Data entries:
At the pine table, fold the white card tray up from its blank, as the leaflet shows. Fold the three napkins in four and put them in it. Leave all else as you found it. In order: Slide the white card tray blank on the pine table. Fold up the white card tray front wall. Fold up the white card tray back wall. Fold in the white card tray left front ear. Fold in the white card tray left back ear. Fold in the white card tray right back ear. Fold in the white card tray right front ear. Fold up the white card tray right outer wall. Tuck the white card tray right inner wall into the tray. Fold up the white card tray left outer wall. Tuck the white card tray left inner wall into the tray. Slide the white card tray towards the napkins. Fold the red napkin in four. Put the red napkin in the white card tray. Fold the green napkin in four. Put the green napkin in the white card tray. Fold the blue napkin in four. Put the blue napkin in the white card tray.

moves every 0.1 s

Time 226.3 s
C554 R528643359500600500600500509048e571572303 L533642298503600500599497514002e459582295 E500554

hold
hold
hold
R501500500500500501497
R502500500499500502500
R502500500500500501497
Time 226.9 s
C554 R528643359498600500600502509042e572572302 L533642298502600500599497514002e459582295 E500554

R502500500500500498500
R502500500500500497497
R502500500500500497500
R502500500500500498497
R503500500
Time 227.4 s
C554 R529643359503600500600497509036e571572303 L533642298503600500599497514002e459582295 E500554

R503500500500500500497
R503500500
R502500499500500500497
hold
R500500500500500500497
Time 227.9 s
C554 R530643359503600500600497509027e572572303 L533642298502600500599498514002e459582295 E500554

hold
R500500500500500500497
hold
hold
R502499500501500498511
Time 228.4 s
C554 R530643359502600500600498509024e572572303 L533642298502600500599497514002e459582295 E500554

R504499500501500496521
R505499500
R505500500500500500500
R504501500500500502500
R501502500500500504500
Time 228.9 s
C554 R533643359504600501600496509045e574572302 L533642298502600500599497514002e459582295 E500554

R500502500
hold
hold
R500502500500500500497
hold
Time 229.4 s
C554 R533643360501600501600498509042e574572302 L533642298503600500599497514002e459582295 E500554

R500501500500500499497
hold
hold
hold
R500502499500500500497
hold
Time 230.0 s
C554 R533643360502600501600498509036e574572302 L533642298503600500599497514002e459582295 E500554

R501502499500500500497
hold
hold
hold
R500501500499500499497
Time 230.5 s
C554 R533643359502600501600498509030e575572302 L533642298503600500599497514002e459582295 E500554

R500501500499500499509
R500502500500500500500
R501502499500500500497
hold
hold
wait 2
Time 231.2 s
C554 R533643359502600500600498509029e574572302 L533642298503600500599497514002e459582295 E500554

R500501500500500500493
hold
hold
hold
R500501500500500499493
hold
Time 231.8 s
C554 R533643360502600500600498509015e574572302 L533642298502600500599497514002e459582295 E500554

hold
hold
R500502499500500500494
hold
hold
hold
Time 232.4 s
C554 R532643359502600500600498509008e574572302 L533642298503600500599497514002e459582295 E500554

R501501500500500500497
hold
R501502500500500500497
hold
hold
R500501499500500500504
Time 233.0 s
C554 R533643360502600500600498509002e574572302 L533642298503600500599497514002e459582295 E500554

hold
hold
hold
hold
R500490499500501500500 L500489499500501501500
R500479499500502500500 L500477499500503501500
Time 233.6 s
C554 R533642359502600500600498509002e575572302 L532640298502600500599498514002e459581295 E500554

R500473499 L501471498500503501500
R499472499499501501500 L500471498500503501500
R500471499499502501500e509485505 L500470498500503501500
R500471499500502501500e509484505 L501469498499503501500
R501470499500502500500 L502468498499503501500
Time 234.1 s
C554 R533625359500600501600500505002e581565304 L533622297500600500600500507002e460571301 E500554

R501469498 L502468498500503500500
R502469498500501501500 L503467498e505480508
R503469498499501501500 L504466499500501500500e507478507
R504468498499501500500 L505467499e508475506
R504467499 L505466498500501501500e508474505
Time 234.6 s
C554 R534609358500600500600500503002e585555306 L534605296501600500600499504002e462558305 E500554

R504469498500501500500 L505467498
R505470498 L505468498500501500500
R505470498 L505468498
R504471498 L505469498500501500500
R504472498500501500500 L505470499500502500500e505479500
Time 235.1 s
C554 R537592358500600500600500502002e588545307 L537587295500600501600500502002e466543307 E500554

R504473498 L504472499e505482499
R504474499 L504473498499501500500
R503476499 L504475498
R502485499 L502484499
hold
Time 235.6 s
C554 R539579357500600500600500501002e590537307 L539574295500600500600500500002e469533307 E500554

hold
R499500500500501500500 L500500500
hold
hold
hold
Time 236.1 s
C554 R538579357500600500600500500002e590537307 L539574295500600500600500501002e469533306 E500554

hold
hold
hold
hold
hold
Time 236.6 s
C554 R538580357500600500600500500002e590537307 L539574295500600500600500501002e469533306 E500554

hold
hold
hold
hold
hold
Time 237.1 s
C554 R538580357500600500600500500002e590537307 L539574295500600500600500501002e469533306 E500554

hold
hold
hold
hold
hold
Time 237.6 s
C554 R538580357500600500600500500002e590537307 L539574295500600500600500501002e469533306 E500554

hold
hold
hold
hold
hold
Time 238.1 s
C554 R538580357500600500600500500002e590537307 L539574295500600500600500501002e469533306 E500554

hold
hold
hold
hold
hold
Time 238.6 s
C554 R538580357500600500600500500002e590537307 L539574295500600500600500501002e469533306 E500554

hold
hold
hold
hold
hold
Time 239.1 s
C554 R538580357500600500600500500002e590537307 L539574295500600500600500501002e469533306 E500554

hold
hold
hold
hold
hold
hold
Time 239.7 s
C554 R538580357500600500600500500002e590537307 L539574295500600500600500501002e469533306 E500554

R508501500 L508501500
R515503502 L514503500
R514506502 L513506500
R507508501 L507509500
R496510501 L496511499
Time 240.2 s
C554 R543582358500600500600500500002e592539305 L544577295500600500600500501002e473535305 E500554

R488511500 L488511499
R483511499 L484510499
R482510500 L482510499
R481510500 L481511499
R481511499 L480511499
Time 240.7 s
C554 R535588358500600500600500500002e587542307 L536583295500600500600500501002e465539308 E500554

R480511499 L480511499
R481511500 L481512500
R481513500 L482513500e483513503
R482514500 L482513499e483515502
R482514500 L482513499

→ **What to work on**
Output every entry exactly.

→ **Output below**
At the pine table, fold the white card tray up from its blank, as the leaflet shows. Fold the three napkins in four and put them in it. Leave all else as you found it. In order: Slide the white card tray blank on the pine table. Fold up the white card tray front wall. Fold up the white card tray back wall. Fold in the white card tray left front ear. Fold in the white card tray left back ear. Fold in the white card tray right back ear. Fold in the white card tray right front ear. Fold up the white card tray right outer wall. Tuck the white card tray right inner wall into the tray. Fold up the white card tray left outer wall. Tuck the white card tray left inner wall into the tray. Slide the white card tray towards the napkins. Fold the red napkin in four. Put the red napkin in the white card tray. Fold the green napkin in four. Put the green napkin in the white card tray. Fold the blue napkin in four. Put the blue napkin in the white card tray.

moves every 0.1 s

Time 226.3 s
C554 R528643359500600500600500509048e571572303 L533642298503600500599497514002e459582295 E500554

hold
hold
hold
R501500500500500501497
R502500500499500502500
R502500500500500501497
Time 226.9 s
C554 R528643359498600500600502509042e572572302 L533642298502600500599497514002e459582295 E500554

R502500500500500498500
R502500500500500497497
R502500500500500497500
R502500500500500498497
R503500500
Time 227.4 s
C554 R529643359503600500600497509036e571572303 L533642298503600500599497514002e459582295 E500554

R503500500500500500497
R503500500
R502500499500500500497
hold
R500500500500500500497
Time 227.9 s
C554 R530643359503600500600497509027e572572303 L533642298502600500599498514002e459582295 E500554

hold
R500500500500500500497
hold
hold
R502499500501500498511
Time 228.4 s
C554 R530643359502600500600498509024e572572303 L533642298502600500599497514002e459582295 E500554

R504499500501500496521
R505499500
R505500500500500500500
R504501500500500502500
R501502500500500504500
Time 228.9 s
C554 R533643359504600501600496509045e574572302 L533642298502600500599497514002e459582295 E500554

R500502500
hold
hold
R500502500500500500497
hold
Time 229.4 s
C554 R533643360501600501600498509042e574572302 L533642298503600500599497514002e459582295 E500554

R500501500500500499497
hold
hold
hold
R500502499500500500497
hold
Time 230.0 s
C554 R533643360502600501600498509036e574572302 L533642298503600500599497514002e459582295 E500554

R501502499500500500497
hold
hold
hold
R500501500499500499497
Time 230.5 s
C554 R533643359502600501600498509030e575572302 L533642298503600500599497514002e459582295 E500554

R500501500499500499509
R500502500500500500500
R501502499500500500497
hold
hold
wait 2
Time 231.2 s
C554 R533643359502600500600498509029e574572302 L533642298503600500599497514002e459582295 E500554

R500501500500500500493
hold
hold
hold
R500501500500500499493
hold
Time 231.8 s
C554 R533643360502600500600498509015e574572302 L533642298502600500599497514002e459582295 E500554

hold
hold
R500502499500500500494
hold
hold
hold
Time 232.4 s
C554 R532643359502600500600498509008e574572302 L533642298503600500599497514002e459582295 E500554

R501501500500500500497
hold
R501502500500500500497
hold
hold
R500501499500500500504
Time 233.0 s
C554 R533643360502600500600498509002e574572302 L533642298503600500599497514002e459582295 E500554

hold
hold
hold
hold
R500490499500501500500 L500489499500501501500
R500479499500502500500 L500477499500503501500
Time 233.6 s
C554 R533642359502600500600498509002e575572302 L532640298502600500599498514002e459581295 E500554

R500473499 L501471498500503501500
R499472499499501501500 L500471498500503501500
R500471499499502501500e509485505 L500470498500503501500
R500471499500502501500e509484505 L501469498499503501500
R501470499500502500500 L502468498499503501500
Time 234.1 s
C554 R533625359500600501600500505002e581565304 L533622297500600500600500507002e460571301 E500554

R501469498 L502468498500503500500
R502469498500501501500 L503467498e505480508
R503469498499501501500 L504466499500501500500e507478507
R504468498499501500500 L505467499e508475506
R504467499 L505466498500501501500e508474505
Time 234.6 s
C554 R534609358500600500600500503002e585555306 L534605296501600500600499504002e462558305 E500554

R504469498500501500500 L505467498
R505470498 L505468498500501500500
R505470498 L505468498
R504471498 L505469498500501500500
R504472498500501500500 L505470499500502500500e505479500
Time 235.1 s
C554 R537592358500600500600500502002e588545307 L537587295500600501600500502002e466543307 E500554

R504473498 L504472499e505482499
R504474499 L504473498499501500500
R503476499 L504475498
R502485499 L502484499
hold
Time 235.6 s
C554 R539579357500600500600500501002e590537307 L539574295500600500600500500002e469533307 E500554

hold
R499500500500501500500 L500500500
hold
hold
hold
Time 236.1 s
C554 R538579357500600500600500500002e590537307 L539574295500600500600500501002e469533306 E500554

hold
hold
hold
hold
hold
Time 236.6 s
C554 R538580357500600500600500500002e590537307 L539574295500600500600500501002e469533306 E500554

hold
hold
hold
hold
hold
Time 237.1 s
C554 R538580357500600500600500500002e590537307 L539574295500600500600500501002e469533306 E500554

hold
hold
hold
hold
hold
Time 237.6 s
C554 R538580357500600500600500500002e590537307 L539574295500600500600500501002e469533306 E500554

hold
hold
hold
hold
hold
Time 238.1 s
C554 R538580357500600500600500500002e590537307 L539574295500600500600500501002e469533306 E500554

hold
hold
hold
hold
hold
Time 238.6 s
C554 R538580357500600500600500500002e590537307 L539574295500600500600500501002e469533306 E500554

hold
hold
hold
hold
hold
Time 239.1 s
C554 R538580357500600500600500500002e590537307 L539574295500600500600500501002e469533306 E500554

hold
hold
hold
hold
hold
hold
Time 239.7 s
C554 R538580357500600500600500500002e590537307 L539574295500600500600500501002e469533306 E500554

R508501500 L508501500
R515503502 L514503500
R514506502 L513506500
R507508501 L507509500
R496510501 L496511499
Time 240.2 s
C554 R543582358500600500600500500002e592539305 L544577295500600500600500501002e473535305 E500554

R488511500 L488511499
R483511499 L484510499
R482510500 L482510499
R481510500 L481511499
R481511499 L480511499
Time 240.7 s
C554 R535588358500600500600500500002e587542307 L536583295500600500600500501002e465539308 E500554

R480511499 L480511499
R481511500 L481512500
R481513500 L482513500e483513503
R482514500 L482513499e483515502
R482514500 L482513499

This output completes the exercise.